Intestinal IR injury is a complicated process which associated various mechanisms including apoptosis and proinflammatory cytokines. Apoptosis, as one of the most important mechanisms associated with IR injury, plays a vital role in the initiation and progression of intestinal IR injury [7]. Apoptosis is positively and negatively regulated by the Bcl-2 protein family, including proapoptotic proteins such as Bax and antiapoptotic proteins such as Bcl-2 [8]. Intestinal IR contribute to the release of destructive proinflammatory cytokines, such as tumor necrosis factor-α (TNF-α), interleukin-1 (IL-1), and oxygen free radicals into the circulation, subsequently resulting in SIRS with a high morbidity and mortality during critical illness [9]. Additionally, proinflammatory cytokines such as TNF-α and IL-1 have emerged as significant contributors to the process of neutrophil activation induced by intestinal IR-caused lung injury [10, 11].
Ischemic preconditioning (IP) refers to a phenomenon in which consists of one or more short cycles of reperfusion followed by one or more short cycles of ischemia [12]. Therefore, intestinal IP, repetitive brief periods of intestinal ischemia, protects the intestine from a subsequent longer ischemic insult.
Recently, remote IP can be applied easily and safely in the clinical setting, can attenuate SIRS, and can increase systemic tolerance to IR, imparting the cytoprotection in critical organs including lung [13, 14]. Accumulating studies have suggested that intestinal IP can reduce remote organ injuries such as lung [5], liver [15] kidney [16], and wound healing in small bowel anastomoses [17]. Accordingly, it is indisputable that IP is an important concept during organ transplantation, general surgery and others. Although intestinal IP has been shown to be beneficial in IR, prospectively controlled studies involving intestinal IP of the remote organ including lung are lacking. Then, the authors hypothesized that intestinal IP would be a prophylactic factor in the prevention of distant lung injury induced by IR. Therefore, the purposes of this study were to (1) determine the prophylactic role of intestinal IP against IR-induced lung injury in rats; (2) further elucidate several important molecules involved in intestinal IP lung protective effect; and (3) ascertain some potential mechanisms associated with the protective effect of intestinal IP decreasing lung injury.
MATERIALS AND METHODS
Animals
All procedures described herein were approved by the Animal Care Committee of Xi’an Jiaotong University, China and were performed in accordance with National Institutes of Health guidelines for the use of experimental animals. Eighteen Sprague-Dawley rats weighing 250–300 g were used in this study. Animals were fasting diet 24 h and drunk water freely prior to operation. Food was removed 12 h prior to the operation, but all animals had free access to water. All surgical interventions were performed under intraperitoneal injection pentobarbital anesthesia (35 mg/kg, 2 %) following isolated superior mesenteric artery (SMA) via median abdominal incision.

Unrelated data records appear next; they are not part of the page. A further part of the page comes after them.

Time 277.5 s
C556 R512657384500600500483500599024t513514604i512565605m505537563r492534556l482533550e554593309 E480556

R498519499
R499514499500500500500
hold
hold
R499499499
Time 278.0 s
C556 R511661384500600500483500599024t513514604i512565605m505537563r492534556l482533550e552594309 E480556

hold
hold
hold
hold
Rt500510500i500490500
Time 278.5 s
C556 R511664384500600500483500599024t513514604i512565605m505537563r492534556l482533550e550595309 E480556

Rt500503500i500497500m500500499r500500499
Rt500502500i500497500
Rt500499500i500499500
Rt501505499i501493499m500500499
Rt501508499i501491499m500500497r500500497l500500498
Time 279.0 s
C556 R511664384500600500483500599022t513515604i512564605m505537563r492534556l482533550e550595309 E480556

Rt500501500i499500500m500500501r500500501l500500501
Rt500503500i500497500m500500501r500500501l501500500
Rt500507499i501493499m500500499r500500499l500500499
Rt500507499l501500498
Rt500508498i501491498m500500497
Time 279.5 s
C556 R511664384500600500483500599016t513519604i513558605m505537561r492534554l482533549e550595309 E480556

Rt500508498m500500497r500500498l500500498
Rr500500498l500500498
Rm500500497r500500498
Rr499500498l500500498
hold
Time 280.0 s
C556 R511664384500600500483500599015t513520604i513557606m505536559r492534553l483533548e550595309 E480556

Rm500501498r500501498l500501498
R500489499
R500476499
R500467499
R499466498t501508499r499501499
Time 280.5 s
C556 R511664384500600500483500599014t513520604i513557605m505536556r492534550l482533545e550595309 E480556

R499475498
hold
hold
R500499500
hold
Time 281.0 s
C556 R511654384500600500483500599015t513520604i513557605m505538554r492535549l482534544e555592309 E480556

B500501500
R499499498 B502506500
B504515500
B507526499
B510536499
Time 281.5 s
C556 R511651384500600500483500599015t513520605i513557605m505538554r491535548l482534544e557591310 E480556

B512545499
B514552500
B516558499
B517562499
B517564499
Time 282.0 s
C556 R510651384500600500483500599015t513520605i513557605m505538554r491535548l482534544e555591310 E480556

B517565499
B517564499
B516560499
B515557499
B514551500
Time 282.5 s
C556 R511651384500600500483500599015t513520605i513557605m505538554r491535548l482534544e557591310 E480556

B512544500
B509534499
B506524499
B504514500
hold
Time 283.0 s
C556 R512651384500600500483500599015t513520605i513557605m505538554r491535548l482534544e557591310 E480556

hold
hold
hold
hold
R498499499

Rats were randomly divided into (1) ischemia reperfusion (IR) group (n = 6), which was performed by clamping SMA 40 min and closed the abdomen following 4 h reperfusion; (2) ischemia preconditioning (IP) group (n = 6), which was induced by three cycles of 5 min ischemic and 5 min reperfusion following the same IR group as above; and (3) sham (S) group (n = 6), which only was submitted to isolate SMA 40 min then closed the abdomen.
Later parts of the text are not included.